In MOLAP systems, explosion/expansion ratios are primarily based on technical features. But in ROLAP the greatest deciding factor is often the degree of indexing and aggregation users choose to use in order to get performance – including prejoins, materialized views, denormalization, etc. Increasingly, IBM’s favored and recommended data architecture strategy is similar to Teradata’s, which basically boils down to:
- Normalize everything.
- To make MPP work, you have to distribute the data across the nodes. So you might as well hash partition it on a useful key or set of keys, which in effect gives a little indexing and join acceleration for free. (More than a little, actually, if the data structure is a fairly simple one with a single fact table.)
- Depending on workloads, put other column indices in place.
- Selectively add materialized views/join indices.
- Multilevel range partitioning is extremely useful, and any vendor who doesn’t have it should be working on it actively.

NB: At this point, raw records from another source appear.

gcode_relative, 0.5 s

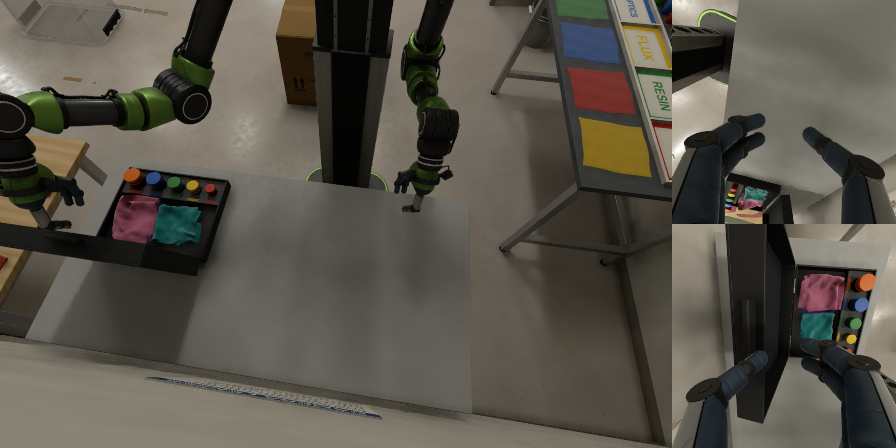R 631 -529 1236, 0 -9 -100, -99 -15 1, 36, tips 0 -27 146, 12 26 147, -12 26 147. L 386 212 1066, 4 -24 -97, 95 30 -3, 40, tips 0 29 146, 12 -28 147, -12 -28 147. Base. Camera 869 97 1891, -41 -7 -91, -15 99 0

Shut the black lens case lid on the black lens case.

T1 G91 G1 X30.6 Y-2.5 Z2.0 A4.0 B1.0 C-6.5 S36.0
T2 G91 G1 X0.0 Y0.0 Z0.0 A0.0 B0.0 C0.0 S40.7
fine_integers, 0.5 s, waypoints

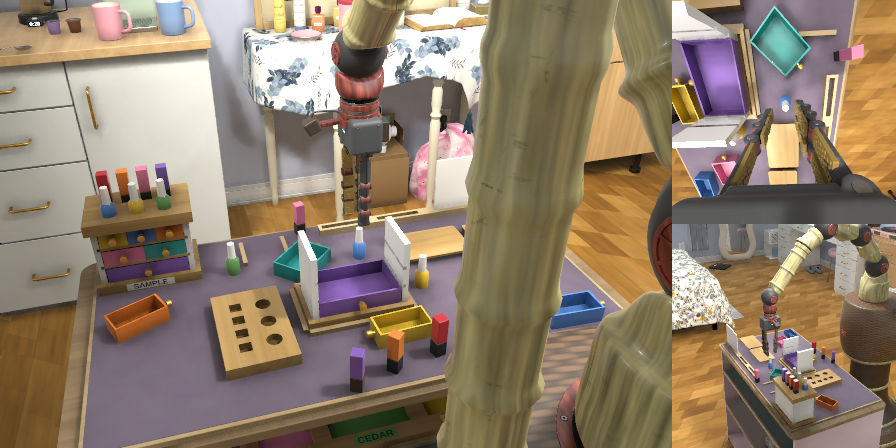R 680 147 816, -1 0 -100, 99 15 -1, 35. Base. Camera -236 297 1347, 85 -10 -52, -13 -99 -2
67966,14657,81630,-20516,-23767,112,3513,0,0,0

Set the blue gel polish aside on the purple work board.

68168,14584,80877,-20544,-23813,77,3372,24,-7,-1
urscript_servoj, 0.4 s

By way of contrast, DATallegro would endorse 1, 2, and 5, but argue that table scans via sequential reads (I’ve happily given up the “coarse-grained” terminology, since almost nobody cares) obviate most or all of the need for 3 and 4. And Netezza – well, I guess I shouldn’t comment on their views, because of their strict NDA policy.
That difference in approach underscores a key IBM/Teradata claim – if you want to do small queries with high performance, you need indices. And if you want to do truly mixed workloads — including “operational” or “low-latency” BI, or even high-volume scheduled reporting — you need to be able to execute efficiently on those kinds of queries. And the thing is – Netezza’s customer Ross Stores notwithstanding, I don’t know of a lot of counterexamples in the DATallegro or Netezza customer bases disproving that claim.
Finally, there is the matter of custom or preconfigured hardware. Historically, distributed DB2 had been sold as a software-only product. But in response to the market disruption caused by the appliance upstarts, IBM’s response was basically “Twist my arm – please!” Base Configuration Units (BCU) are either a consulting template (if you don’t want to use IBM branded hardware) or an actual hardware configuration (if you do). Either way, IBM sells more than a hardware license. There also is some discussion of special database acceleration chips, but given how IBM folks seem not to hear me when I ask about them, I presume they’re not yet a major issue worth talking about.
As for Teradata – well, they’re obviously a hardware/software bundler through and through.